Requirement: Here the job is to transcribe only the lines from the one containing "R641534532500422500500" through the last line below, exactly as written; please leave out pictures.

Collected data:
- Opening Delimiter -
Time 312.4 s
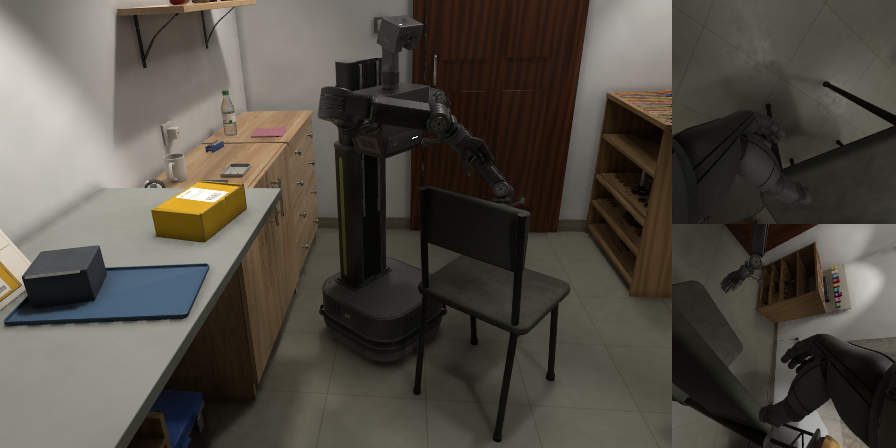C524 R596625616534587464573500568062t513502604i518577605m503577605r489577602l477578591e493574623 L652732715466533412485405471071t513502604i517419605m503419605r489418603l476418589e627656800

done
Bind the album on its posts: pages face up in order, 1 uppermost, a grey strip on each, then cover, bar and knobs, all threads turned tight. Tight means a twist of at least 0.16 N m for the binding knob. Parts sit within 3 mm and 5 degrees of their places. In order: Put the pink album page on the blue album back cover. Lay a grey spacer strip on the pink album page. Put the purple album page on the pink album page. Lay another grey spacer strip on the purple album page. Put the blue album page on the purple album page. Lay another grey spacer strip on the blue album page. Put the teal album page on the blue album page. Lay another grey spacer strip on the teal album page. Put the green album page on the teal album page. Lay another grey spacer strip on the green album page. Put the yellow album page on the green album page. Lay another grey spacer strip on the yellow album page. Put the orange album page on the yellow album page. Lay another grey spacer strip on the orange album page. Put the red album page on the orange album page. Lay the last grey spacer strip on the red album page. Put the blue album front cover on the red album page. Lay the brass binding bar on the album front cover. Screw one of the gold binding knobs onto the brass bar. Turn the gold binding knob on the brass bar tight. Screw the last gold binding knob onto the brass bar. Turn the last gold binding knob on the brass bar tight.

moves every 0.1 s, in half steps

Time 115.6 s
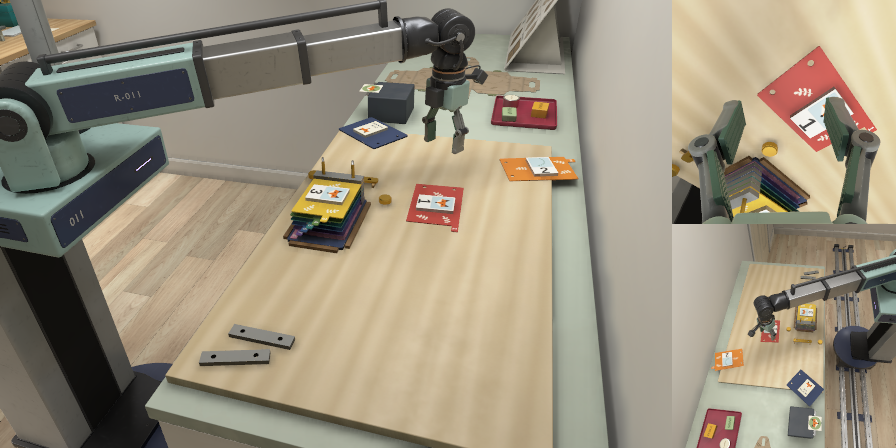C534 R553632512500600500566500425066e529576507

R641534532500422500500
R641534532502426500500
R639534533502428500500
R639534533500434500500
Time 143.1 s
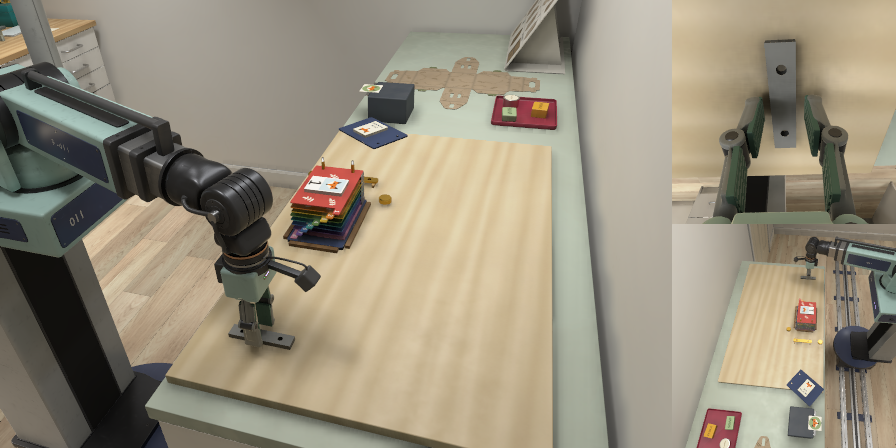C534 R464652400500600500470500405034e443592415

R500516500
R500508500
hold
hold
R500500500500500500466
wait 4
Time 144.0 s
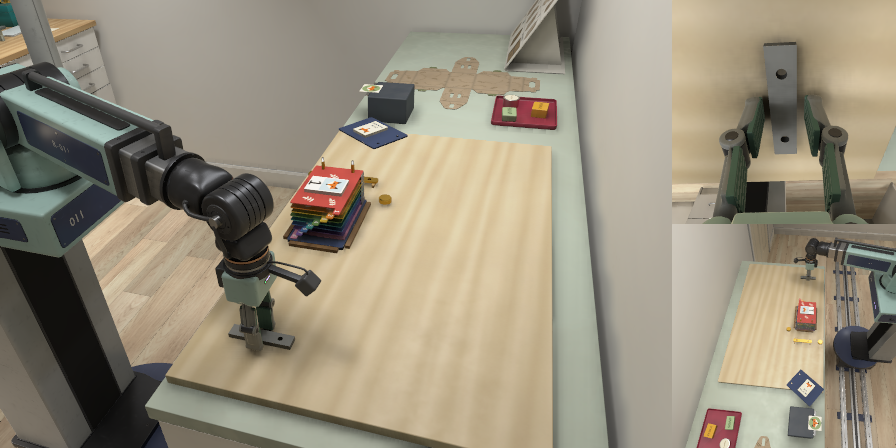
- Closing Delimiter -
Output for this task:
R641534532500422500500
R641534532502426500500
R639534533502428500500
R639534533500434500500
Time 143.1 s
C534 R464652400500600500470500405034e443592415

R500516500
R500508500
hold
hold
R500500500500500500466
wait 4
Time 144.0 s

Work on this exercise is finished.